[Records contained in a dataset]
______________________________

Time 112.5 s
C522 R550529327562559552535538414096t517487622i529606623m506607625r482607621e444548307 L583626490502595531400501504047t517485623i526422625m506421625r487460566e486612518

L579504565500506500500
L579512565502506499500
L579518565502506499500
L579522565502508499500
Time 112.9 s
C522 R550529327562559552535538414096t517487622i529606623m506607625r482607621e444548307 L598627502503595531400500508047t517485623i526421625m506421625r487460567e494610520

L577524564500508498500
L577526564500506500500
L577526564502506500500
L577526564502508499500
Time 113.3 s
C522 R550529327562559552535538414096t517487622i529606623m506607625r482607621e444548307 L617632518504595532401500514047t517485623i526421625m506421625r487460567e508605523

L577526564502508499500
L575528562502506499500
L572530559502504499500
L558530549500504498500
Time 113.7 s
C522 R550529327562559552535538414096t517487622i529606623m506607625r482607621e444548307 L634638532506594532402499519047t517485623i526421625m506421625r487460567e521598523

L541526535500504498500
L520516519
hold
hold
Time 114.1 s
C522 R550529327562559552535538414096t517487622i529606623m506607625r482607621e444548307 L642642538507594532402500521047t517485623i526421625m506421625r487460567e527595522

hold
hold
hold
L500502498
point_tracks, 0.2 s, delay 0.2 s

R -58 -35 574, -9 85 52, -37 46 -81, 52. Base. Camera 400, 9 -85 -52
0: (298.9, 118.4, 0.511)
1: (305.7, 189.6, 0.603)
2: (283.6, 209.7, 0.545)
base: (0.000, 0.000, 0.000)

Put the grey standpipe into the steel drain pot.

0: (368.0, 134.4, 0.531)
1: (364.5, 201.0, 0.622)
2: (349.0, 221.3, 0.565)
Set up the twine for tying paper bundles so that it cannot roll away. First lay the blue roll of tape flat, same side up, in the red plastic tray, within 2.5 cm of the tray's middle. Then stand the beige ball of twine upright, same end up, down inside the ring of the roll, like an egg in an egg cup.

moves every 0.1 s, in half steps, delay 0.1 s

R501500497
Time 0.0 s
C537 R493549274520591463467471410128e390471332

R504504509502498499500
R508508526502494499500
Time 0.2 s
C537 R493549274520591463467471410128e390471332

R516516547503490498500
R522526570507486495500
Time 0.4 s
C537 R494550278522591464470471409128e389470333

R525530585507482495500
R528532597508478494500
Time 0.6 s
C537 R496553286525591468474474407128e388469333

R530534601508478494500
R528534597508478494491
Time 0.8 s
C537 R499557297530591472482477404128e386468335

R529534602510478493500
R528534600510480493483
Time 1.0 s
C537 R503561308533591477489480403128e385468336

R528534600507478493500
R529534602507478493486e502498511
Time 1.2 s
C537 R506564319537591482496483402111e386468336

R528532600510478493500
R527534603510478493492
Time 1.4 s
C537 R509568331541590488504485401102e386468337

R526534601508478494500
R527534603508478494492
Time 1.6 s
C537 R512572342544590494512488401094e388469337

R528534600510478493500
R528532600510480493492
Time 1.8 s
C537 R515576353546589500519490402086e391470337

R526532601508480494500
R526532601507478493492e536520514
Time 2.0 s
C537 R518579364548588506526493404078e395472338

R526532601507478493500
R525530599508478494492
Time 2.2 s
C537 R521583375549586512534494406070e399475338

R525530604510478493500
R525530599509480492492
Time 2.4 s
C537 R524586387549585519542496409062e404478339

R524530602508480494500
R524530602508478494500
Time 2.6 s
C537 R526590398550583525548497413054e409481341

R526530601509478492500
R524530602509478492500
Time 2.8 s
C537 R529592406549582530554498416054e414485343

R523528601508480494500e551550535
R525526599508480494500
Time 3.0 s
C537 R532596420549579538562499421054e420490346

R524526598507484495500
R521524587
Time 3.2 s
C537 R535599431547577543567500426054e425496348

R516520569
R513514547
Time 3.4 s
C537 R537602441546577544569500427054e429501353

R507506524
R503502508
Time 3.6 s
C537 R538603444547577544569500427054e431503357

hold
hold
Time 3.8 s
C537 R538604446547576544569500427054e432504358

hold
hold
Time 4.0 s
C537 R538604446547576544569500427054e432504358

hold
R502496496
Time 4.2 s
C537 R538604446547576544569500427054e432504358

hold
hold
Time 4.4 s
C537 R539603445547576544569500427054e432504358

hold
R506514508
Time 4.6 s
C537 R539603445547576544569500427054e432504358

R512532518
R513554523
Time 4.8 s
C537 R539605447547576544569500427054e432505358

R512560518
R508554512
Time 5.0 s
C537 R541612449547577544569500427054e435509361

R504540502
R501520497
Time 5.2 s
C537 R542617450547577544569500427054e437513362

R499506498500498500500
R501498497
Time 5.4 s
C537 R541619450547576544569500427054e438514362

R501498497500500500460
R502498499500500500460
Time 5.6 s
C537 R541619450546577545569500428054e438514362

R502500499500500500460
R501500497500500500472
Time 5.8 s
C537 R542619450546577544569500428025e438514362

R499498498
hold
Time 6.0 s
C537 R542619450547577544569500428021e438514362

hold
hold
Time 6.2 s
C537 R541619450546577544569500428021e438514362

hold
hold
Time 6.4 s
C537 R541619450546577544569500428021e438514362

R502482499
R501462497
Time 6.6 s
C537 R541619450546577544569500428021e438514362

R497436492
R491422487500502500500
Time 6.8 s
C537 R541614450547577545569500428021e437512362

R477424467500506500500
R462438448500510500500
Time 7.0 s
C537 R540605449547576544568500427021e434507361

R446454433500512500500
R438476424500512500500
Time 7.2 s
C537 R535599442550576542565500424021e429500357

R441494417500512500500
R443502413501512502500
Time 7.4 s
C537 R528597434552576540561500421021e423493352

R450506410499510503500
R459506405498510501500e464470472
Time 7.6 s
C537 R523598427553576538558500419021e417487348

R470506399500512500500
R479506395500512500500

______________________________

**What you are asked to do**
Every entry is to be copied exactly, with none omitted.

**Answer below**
Time 112.5 s
C522 R550529327562559552535538414096t517487622i529606623m506607625r482607621e444548307 L583626490502595531400501504047t517485623i526422625m506421625r487460566e486612518

L579504565500506500500
L579512565502506499500
L579518565502506499500
L579522565502508499500
Time 112.9 s
C522 R550529327562559552535538414096t517487622i529606623m506607625r482607621e444548307 L598627502503595531400500508047t517485623i526421625m506421625r487460567e494610520

L577524564500508498500
L577526564500506500500
L577526564502506500500
L577526564502508499500
Time 113.3 s
C522 R550529327562559552535538414096t517487622i529606623m506607625r482607621e444548307 L617632518504595532401500514047t517485623i526421625m506421625r487460567e508605523

L577526564502508499500
L575528562502506499500
L572530559502504499500
L558530549500504498500
Time 113.7 s
C522 R550529327562559552535538414096t517487622i529606623m506607625r482607621e444548307 L634638532506594532402499519047t517485623i526421625m506421625r487460567e521598523

L541526535500504498500
L520516519
hold
hold
Time 114.1 s
C522 R550529327562559552535538414096t517487622i529606623m506607625r482607621e444548307 L642642538507594532402500521047t517485623i526421625m506421625r487460567e527595522

hold
hold
hold
L500502498
point_tracks, 0.2 s, delay 0.2 s

R -58 -35 574, -9 85 52, -37 46 -81, 52. Base. Camera 400, 9 -85 -52
0: (298.9, 118.4, 0.511)
1: (305.7, 189.6, 0.603)
2: (283.6, 209.7, 0.545)
base: (0.000, 0.000, 0.000)

Put the grey standpipe into the steel drain pot.

0: (368.0, 134.4, 0.531)
1: (364.5, 201.0, 0.622)
2: (349.0, 221.3, 0.565)
Set up the twine for tying paper bundles so that it cannot roll away. First lay the blue roll of tape flat, same side up, in the red plastic tray, within 2.5 cm of the tray's middle. Then stand the beige ball of twine upright, same end up, down inside the ring of the roll, like an egg in an egg cup.

moves every 0.1 s, in half steps, delay 0.1 s

R501500497
Time 0.0 s
C537 R493549274520591463467471410128e390471332

R504504509502498499500
R508508526502494499500
Time 0.2 s
C537 R493549274520591463467471410128e390471332

R516516547503490498500
R522526570507486495500
Time 0.4 s
C537 R494550278522591464470471409128e389470333

R525530585507482495500
R528532597508478494500
Time 0.6 s
C537 R496553286525591468474474407128e388469333

R530534601508478494500
R528534597508478494491
Time 0.8 s
C537 R499557297530591472482477404128e386468335

R529534602510478493500
R528534600510480493483
Time 1.0 s
C537 R503561308533591477489480403128e385468336

R528534600507478493500
R529534602507478493486e502498511
Time 1.2 s
C537 R506564319537591482496483402111e386468336

R528532600510478493500
R527534603510478493492
Time 1.4 s
C537 R509568331541590488504485401102e386468337

R526534601508478494500
R527534603508478494492
Time 1.6 s
C537 R512572342544590494512488401094e388469337

R528534600510478493500
R528532600510480493492
Time 1.8 s
C537 R515576353546589500519490402086e391470337

R526532601508480494500
R526532601507478493492e536520514
Time 2.0 s
C537 R518579364548588506526493404078e395472338

R526532601507478493500
R525530599508478494492
Time 2.2 s
C537 R521583375549586512534494406070e399475338

R525530604510478493500
R525530599509480492492
Time 2.4 s
C537 R524586387549585519542496409062e404478339

R524530602508480494500
R524530602508478494500
Time 2.6 s
C537 R526590398550583525548497413054e409481341

R526530601509478492500
R524530602509478492500
Time 2.8 s
C537 R529592406549582530554498416054e414485343

R523528601508480494500e551550535
R525526599508480494500
Time 3.0 s
C537 R532596420549579538562499421054e420490346

R524526598507484495500
R521524587
Time 3.2 s
C537 R535599431547577543567500426054e425496348

R516520569
R513514547
Time 3.4 s
C537 R537602441546577544569500427054e429501353

R507506524
R503502508
Time 3.6 s
C537 R538603444547577544569500427054e431503357

hold
hold
Time 3.8 s
C537 R538604446547576544569500427054e432504358

hold
hold
Time 4.0 s
C537 R538604446547576544569500427054e432504358

hold
R502496496
Time 4.2 s
C537 R538604446547576544569500427054e432504358

hold
hold
Time 4.4 s
C537 R539603445547576544569500427054e432504358

hold
R506514508
Time 4.6 s
C537 R539603445547576544569500427054e432504358

R512532518
R513554523
Time 4.8 s
C537 R539605447547576544569500427054e432505358

R512560518
R508554512
Time 5.0 s
C537 R541612449547577544569500427054e435509361

R504540502
R501520497
Time 5.2 s
C537 R542617450547577544569500427054e437513362

R499506498500498500500
R501498497
Time 5.4 s
C537 R541619450547576544569500427054e438514362

R501498497500500500460
R502498499500500500460
Time 5.6 s
C537 R541619450546577545569500428054e438514362

R502500499500500500460
R501500497500500500472
Time 5.8 s
C537 R542619450546577544569500428025e438514362

R499498498
hold
Time 6.0 s
C537 R542619450547577544569500428021e438514362

hold
hold
Time 6.2 s
C537 R541619450546577544569500428021e438514362

hold
hold
Time 6.4 s
C537 R541619450546577544569500428021e438514362

R502482499
R501462497
Time 6.6 s
C537 R541619450546577544569500428021e438514362

R497436492
R491422487500502500500
Time 6.8 s
C537 R541614450547577545569500428021e437512362

R477424467500506500500
R462438448500510500500
Time 7.0 s
C537 R540605449547576544568500427021e434507361

R446454433500512500500
R438476424500512500500
Time 7.2 s
C537 R535599442550576542565500424021e429500357

R441494417500512500500
R443502413501512502500
Time 7.4 s
C537 R528597434552576540561500421021e423493352

R450506410499510503500
R459506405498510501500e464470472
Time 7.6 s
C537 R523598427553576538558500419021e417487348

R470506399500512500500
R479506395500512500500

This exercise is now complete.